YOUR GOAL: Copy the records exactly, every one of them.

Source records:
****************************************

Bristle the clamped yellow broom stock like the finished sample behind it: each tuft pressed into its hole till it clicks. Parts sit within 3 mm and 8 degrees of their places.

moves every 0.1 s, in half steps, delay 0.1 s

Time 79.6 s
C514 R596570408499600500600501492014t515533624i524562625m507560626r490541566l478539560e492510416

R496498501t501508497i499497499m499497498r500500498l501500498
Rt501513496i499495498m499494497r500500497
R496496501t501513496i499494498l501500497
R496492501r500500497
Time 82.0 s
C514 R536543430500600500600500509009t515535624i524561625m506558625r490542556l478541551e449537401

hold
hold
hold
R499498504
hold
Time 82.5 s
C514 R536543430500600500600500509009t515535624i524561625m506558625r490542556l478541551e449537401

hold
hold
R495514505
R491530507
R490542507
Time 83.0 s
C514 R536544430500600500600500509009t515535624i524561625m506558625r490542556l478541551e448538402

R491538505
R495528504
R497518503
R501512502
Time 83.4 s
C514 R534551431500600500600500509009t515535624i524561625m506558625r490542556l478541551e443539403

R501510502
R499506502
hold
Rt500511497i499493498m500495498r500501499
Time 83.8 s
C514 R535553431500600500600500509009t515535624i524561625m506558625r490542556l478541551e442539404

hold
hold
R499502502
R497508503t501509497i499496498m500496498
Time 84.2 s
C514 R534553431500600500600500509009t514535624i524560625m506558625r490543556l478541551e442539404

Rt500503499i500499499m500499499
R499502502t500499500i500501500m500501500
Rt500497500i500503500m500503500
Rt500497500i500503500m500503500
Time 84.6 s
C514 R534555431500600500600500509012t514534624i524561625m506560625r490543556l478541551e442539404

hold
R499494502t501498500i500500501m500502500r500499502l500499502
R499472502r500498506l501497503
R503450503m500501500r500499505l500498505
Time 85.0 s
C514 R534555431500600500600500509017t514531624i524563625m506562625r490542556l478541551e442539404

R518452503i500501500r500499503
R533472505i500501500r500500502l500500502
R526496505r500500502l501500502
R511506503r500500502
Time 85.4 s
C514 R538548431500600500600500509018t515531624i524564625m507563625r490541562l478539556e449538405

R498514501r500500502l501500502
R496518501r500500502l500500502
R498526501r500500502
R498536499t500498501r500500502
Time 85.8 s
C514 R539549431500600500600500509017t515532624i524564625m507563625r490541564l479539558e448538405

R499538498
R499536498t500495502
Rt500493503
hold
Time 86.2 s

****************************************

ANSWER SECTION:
Bristle the clamped yellow broom stock like the finished sample behind it: each tuft pressed into its hole till it clicks. Parts sit within 3 mm and 8 degrees of their places.

moves every 0.1 s, in half steps, delay 0.1 s

Time 79.6 s
C514 R596570408499600500600501492014t515533624i524562625m507560626r490541566l478539560e492510416

R496498501t501508497i499497499m499497498r500500498l501500498
Rt501513496i499495498m499494497r500500497
R496496501t501513496i499494498l501500497
R496492501r500500497
Time 82.0 s
C514 R536543430500600500600500509009t515535624i524561625m506558625r490542556l478541551e449537401

hold
hold
hold
R499498504
hold
Time 82.5 s
C514 R536543430500600500600500509009t515535624i524561625m506558625r490542556l478541551e449537401

hold
hold
R495514505
R491530507
R490542507
Time 83.0 s
C514 R536544430500600500600500509009t515535624i524561625m506558625r490542556l478541551e448538402

R491538505
R495528504
R497518503
R501512502
Time 83.4 s
C514 R534551431500600500600500509009t515535624i524561625m506558625r490542556l478541551e443539403

R501510502
R499506502
hold
Rt500511497i499493498m500495498r500501499
Time 83.8 s
C514 R535553431500600500600500509009t515535624i524561625m506558625r490542556l478541551e442539404

hold
hold
R499502502
R497508503t501509497i499496498m500496498
Time 84.2 s
C514 R534553431500600500600500509009t514535624i524560625m506558625r490543556l478541551e442539404

Rt500503499i500499499m500499499
R499502502t500499500i500501500m500501500
Rt500497500i500503500m500503500
Rt500497500i500503500m500503500
Time 84.6 s
C514 R534555431500600500600500509012t514534624i524561625m506560625r490543556l478541551e442539404

hold
R499494502t501498500i500500501m500502500r500499502l500499502
R499472502r500498506l501497503
R503450503m500501500r500499505l500498505
Time 85.0 s
C514 R534555431500600500600500509017t514531624i524563625m506562625r490542556l478541551e442539404

R518452503i500501500r500499503
R533472505i500501500r500500502l500500502
R526496505r500500502l501500502
R511506503r500500502
Time 85.4 s
C514 R538548431500600500600500509018t515531624i524564625m507563625r490541562l478539556e449538405

R498514501r500500502l501500502
R496518501r500500502l500500502
R498526501r500500502
R498536499t500498501r500500502
Time 85.8 s
C514 R539549431500600500600500509017t515532624i524564625m507563625r490541564l479539558e448538405

R499538498
R499536498t500495502
Rt500493503
hold
Time 86.2 s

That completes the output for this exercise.